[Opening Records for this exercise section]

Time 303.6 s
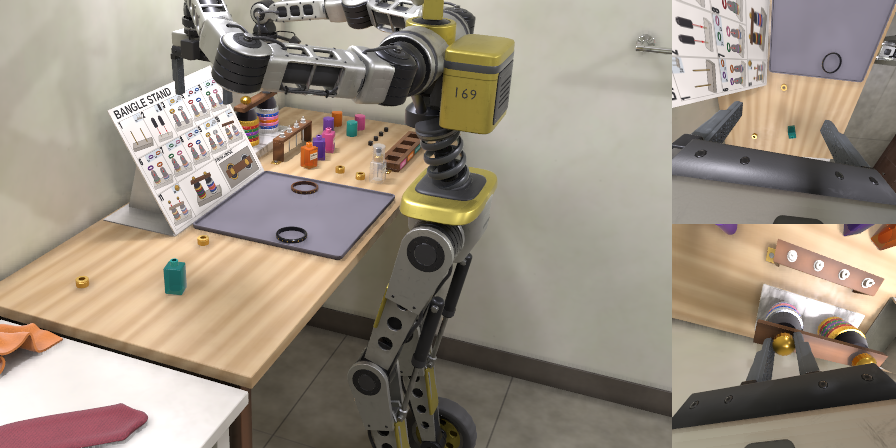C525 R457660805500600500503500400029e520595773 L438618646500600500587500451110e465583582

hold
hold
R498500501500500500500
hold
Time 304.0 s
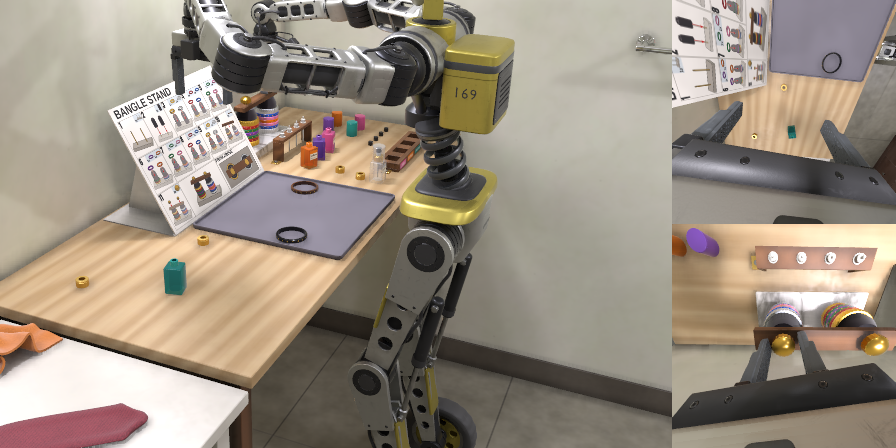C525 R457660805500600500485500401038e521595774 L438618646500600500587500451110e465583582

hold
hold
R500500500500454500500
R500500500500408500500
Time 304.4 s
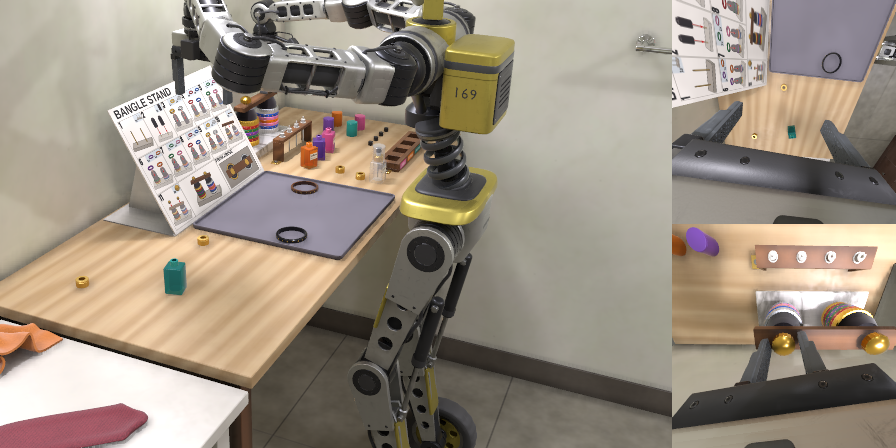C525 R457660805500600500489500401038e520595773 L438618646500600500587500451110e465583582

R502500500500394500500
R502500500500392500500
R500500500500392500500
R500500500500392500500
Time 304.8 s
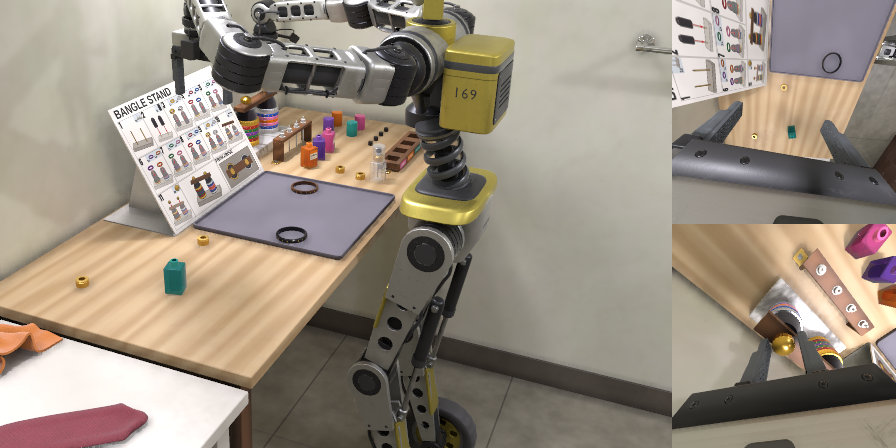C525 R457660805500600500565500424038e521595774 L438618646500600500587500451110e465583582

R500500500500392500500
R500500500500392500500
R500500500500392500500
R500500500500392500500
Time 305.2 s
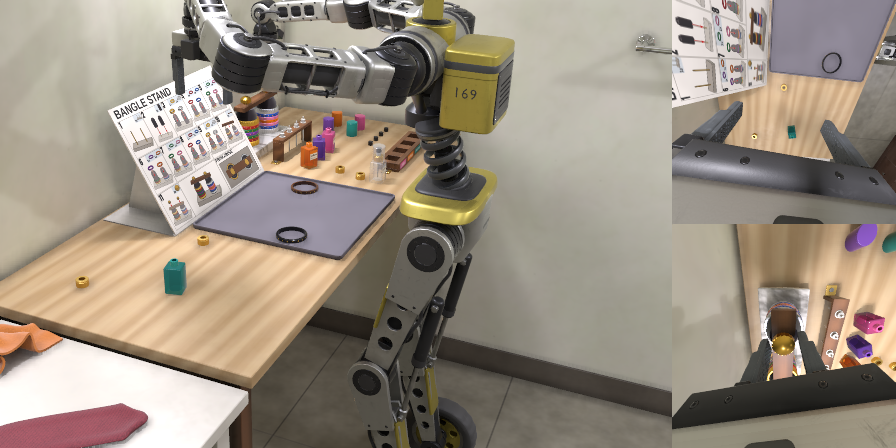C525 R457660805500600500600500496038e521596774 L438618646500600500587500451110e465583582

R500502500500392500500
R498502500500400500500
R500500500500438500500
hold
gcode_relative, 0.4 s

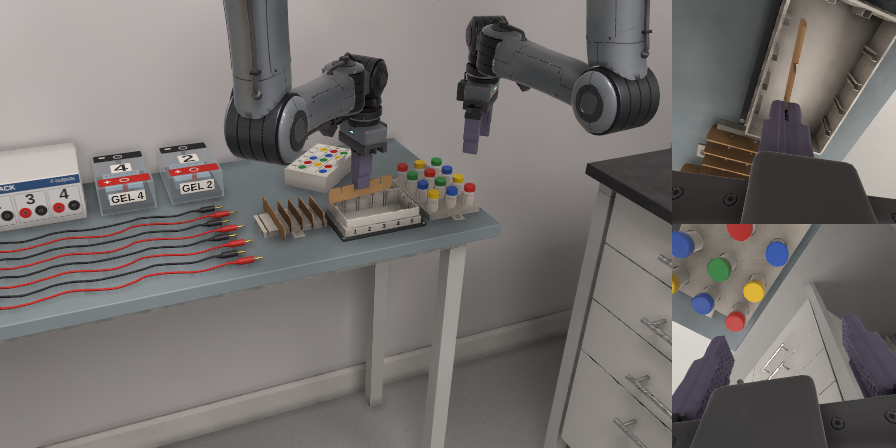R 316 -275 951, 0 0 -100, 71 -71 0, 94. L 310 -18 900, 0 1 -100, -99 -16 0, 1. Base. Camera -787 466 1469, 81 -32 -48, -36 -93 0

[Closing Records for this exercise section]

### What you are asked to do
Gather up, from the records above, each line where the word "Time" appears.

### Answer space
Time 303.6 s
Time 304.0 s
Time 304.4 s
Time 304.8 s
Time 305.2 s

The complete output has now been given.